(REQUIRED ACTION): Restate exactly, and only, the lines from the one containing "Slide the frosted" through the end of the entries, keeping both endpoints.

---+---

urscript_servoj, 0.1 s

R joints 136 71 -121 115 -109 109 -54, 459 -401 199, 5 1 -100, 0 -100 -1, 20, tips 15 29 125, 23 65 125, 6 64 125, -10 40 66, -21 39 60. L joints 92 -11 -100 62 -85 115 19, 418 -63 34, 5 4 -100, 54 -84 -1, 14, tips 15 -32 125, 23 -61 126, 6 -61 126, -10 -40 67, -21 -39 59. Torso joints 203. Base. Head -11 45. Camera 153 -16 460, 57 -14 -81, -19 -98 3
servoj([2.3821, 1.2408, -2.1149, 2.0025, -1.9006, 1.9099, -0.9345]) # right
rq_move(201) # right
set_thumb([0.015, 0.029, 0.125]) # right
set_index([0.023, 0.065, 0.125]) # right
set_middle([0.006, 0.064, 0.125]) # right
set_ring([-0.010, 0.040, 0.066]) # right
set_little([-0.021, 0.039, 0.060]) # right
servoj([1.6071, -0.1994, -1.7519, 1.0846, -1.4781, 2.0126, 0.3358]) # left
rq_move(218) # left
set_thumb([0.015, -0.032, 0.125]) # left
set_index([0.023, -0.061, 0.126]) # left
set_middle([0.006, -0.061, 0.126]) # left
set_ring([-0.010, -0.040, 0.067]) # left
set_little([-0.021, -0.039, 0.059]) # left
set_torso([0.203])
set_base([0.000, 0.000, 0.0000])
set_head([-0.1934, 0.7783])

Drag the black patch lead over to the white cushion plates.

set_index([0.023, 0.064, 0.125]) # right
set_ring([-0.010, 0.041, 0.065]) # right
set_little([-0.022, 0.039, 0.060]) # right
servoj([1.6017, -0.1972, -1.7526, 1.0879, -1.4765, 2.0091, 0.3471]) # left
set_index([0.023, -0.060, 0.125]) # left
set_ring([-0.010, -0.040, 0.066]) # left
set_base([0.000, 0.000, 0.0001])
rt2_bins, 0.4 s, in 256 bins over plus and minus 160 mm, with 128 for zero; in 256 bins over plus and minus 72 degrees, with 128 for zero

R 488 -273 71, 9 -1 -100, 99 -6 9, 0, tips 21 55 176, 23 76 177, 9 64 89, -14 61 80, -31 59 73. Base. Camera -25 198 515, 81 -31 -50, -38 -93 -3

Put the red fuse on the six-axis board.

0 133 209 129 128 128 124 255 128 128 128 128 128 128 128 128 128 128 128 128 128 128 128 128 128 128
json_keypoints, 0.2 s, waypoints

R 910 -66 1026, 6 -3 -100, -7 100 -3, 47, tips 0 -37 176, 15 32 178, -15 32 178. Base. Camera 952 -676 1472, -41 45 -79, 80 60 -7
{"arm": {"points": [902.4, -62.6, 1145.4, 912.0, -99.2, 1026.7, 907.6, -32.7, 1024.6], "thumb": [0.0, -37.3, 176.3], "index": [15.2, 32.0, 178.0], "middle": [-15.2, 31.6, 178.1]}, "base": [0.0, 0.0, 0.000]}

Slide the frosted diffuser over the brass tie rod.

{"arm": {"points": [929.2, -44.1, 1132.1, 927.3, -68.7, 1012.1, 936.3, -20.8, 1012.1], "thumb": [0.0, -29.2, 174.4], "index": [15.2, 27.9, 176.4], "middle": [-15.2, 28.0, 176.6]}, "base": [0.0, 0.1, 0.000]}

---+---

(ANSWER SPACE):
Slide the frosted diffuser over the brass tie rod.

{"arm": {"points": [929.2, -44.1, 1132.1, 927.3, -68.7, 1012.1, 936.3, -20.8, 1012.1], "thumb": [0.0, -29.2, 174.4], "index": [15.2, 27.9, 176.4], "middle": [-15.2, 28.0, 176.6]}, "base": [0.0, 0.1, 0.000]}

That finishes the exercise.